Can you force someone to be your Facebook friend?


Some people are desperate to have friends.
Or, rather, they're desperate to feel as if they have friends. They therefore spend endless and painful hours on Facebook trawling, staring, begging, and waiting.
I find that a bottle of wine, a home-cooked spaghetti bolognese, and a credit card normally do the trick, but too many seem to discount such apparently painless methods.
For them, Brazilian security expert Nelson Novaes Neto has another answer: the foolproof, but perhaps somewhat dubious, route to guaranteed Facebook friendship.
Ars Technica was friendly enough to report that Neto is a man confident of his friending skills. Even when the object of his friendship neither knows him nor cares.
(Credit: Chris Matyszczyk/CNET)
He reportedly demonstrated his skills by securing the Facebook friendship of someone he called "SecGirl"-- who happens to be a Web security queen.
Neto said the first touchy-feely step toward his goal was to create a fake Facebook account. I know that this is supposed to be impossible. Alas, it appears not. The name on the account was one of his target's managers.
Next Neto says he did something frightfully modern. He sent out 432 friend requests. Of those, 24 were accepted within one hour.
You see how needy we all are? But here's how careless: 96 percent of those people were already a Facebook friend of that person. This, remember, was a mere clone. No one seemed to care.
Though clearly already confident of conquest, Neto wafted onto LinkedIn and made a few fake connections there.
Before lo could even introduce itself to behold, SecGirl accepted his Facebook friend request. The whole subterfuge took seven hours.
Please think of all the forlorn and resourceful 15-year-olds who might have already tried such a maneuver.

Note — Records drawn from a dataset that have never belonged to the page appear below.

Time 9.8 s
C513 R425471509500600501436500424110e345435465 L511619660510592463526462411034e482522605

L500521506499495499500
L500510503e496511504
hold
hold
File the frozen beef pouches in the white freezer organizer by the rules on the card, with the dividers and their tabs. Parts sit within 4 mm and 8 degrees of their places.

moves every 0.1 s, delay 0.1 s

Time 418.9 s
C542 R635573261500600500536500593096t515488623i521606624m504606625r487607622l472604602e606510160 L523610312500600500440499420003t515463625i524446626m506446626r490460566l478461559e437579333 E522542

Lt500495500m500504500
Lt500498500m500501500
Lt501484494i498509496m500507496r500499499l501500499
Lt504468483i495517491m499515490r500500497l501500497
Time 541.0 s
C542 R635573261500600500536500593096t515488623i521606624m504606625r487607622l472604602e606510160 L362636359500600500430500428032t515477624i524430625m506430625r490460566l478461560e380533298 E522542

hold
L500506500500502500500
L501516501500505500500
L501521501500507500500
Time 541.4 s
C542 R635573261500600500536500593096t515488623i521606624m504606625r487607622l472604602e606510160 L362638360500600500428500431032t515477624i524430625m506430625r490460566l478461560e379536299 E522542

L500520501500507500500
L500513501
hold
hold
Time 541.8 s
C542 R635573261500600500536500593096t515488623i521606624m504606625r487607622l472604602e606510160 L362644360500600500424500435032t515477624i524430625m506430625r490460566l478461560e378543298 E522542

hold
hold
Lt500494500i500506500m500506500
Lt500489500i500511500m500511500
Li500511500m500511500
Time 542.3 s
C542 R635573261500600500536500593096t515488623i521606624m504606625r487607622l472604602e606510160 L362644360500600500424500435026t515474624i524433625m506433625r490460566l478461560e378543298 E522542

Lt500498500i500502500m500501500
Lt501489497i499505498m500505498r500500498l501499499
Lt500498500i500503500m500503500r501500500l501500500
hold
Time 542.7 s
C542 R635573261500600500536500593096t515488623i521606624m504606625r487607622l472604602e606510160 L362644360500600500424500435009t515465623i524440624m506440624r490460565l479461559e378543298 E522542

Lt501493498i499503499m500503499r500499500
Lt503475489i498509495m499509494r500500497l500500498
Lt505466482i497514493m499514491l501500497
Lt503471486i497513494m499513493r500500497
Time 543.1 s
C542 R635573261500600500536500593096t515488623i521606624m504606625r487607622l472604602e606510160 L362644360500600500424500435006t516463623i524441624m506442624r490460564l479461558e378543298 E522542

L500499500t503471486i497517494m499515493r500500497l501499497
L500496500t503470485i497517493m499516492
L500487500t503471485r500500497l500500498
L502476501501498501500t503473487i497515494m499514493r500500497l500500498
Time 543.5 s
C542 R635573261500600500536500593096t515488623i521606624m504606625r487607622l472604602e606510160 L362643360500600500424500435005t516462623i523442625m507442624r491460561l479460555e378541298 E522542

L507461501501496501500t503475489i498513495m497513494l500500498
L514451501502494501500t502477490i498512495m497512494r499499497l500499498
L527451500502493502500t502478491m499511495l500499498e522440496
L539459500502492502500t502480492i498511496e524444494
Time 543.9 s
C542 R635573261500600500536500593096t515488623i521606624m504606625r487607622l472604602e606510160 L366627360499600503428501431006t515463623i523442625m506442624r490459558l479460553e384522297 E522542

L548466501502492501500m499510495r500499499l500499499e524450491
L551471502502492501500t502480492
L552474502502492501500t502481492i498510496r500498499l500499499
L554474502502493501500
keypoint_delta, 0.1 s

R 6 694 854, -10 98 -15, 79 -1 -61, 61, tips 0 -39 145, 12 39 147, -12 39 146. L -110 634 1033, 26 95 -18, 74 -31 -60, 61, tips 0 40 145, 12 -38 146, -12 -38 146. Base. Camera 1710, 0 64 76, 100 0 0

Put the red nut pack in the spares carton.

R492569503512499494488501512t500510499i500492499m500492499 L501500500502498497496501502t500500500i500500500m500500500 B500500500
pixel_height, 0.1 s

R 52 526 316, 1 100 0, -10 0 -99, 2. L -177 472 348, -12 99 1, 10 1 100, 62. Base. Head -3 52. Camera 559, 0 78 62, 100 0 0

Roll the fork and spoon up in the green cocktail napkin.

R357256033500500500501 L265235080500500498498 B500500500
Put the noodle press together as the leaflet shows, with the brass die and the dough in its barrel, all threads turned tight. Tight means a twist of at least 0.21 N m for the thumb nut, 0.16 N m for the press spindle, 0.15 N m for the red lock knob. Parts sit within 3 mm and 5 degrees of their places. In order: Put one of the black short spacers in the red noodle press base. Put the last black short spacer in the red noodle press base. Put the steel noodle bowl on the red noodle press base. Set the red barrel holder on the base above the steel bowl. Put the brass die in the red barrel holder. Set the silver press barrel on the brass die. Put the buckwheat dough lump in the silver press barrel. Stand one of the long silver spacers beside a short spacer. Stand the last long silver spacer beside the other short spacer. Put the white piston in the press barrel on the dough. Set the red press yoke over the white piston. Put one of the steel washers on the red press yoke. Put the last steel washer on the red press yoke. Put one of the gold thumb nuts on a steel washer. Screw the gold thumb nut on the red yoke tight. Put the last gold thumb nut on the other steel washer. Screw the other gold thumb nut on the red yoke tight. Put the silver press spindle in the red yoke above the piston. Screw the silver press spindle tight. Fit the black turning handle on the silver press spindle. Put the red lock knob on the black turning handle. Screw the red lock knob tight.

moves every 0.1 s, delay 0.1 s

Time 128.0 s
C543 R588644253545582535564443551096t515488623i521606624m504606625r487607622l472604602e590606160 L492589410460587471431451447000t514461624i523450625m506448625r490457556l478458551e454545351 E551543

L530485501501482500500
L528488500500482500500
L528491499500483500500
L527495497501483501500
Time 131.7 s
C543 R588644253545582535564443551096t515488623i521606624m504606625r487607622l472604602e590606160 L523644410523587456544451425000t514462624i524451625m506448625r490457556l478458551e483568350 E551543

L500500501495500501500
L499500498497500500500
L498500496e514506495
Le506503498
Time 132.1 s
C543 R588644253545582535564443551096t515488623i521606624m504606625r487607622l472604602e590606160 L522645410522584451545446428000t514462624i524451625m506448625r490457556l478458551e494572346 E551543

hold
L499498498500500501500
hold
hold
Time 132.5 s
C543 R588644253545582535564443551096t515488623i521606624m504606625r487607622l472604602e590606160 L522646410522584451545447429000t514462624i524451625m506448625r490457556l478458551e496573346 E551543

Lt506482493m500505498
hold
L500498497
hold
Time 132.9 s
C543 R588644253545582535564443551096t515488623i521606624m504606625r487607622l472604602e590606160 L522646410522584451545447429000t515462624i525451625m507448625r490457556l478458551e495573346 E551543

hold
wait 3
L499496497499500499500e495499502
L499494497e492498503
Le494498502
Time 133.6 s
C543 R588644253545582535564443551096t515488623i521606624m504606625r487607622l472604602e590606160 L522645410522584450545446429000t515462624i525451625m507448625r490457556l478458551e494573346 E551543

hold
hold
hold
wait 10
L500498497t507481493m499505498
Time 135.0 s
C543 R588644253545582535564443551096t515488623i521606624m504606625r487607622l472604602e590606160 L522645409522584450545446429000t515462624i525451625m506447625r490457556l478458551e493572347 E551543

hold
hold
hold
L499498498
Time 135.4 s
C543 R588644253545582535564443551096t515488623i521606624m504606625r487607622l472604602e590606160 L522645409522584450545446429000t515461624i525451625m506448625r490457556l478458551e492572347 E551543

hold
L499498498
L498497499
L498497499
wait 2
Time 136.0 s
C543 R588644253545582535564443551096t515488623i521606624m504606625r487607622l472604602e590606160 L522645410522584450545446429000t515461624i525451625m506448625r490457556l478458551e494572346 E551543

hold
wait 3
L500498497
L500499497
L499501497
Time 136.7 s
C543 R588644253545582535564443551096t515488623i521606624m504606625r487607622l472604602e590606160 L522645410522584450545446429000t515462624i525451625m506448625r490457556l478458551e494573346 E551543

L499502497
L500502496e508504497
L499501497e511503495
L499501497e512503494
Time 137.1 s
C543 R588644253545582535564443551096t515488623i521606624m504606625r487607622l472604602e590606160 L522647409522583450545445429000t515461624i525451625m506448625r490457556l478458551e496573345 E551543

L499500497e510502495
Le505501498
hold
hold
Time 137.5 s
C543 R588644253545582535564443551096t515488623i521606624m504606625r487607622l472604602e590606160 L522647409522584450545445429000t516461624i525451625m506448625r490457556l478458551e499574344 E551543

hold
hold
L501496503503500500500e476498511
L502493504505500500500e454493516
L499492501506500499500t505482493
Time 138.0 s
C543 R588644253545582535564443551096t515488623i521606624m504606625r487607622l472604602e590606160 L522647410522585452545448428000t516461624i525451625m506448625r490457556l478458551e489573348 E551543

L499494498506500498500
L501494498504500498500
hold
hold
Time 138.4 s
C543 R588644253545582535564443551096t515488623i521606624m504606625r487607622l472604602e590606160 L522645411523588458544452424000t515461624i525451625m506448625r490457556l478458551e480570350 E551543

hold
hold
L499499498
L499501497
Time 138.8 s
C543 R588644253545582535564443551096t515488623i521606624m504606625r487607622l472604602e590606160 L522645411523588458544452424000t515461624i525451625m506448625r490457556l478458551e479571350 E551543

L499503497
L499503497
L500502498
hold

Neto, however, explained subsequently to UOL Noticias that people just don't bother checking whether the friend request is from the real person or not.
They are so used to accepting requests and, some might say, they are so desperate to have more unreal friends.
Neto also pointed out that Facebook's "Three Trusted Friends" feature, which allows you to get help with password recovery, makes things even easier for the subterfuger.
Facebook, for its part, naturally told Ars Technica that Neto's actions were a clear breach of its policies.
But Facebook doesn't always employ the most alert police officers, seeming to be more concerned with the appearance of breasts than the appearance of something more threatening--such as, say, Holocaust denial groups.
The question is less whether Neto has revealed something that might be copied, but whether there is quite a bit of activity such as the sort he demonstrated already going on.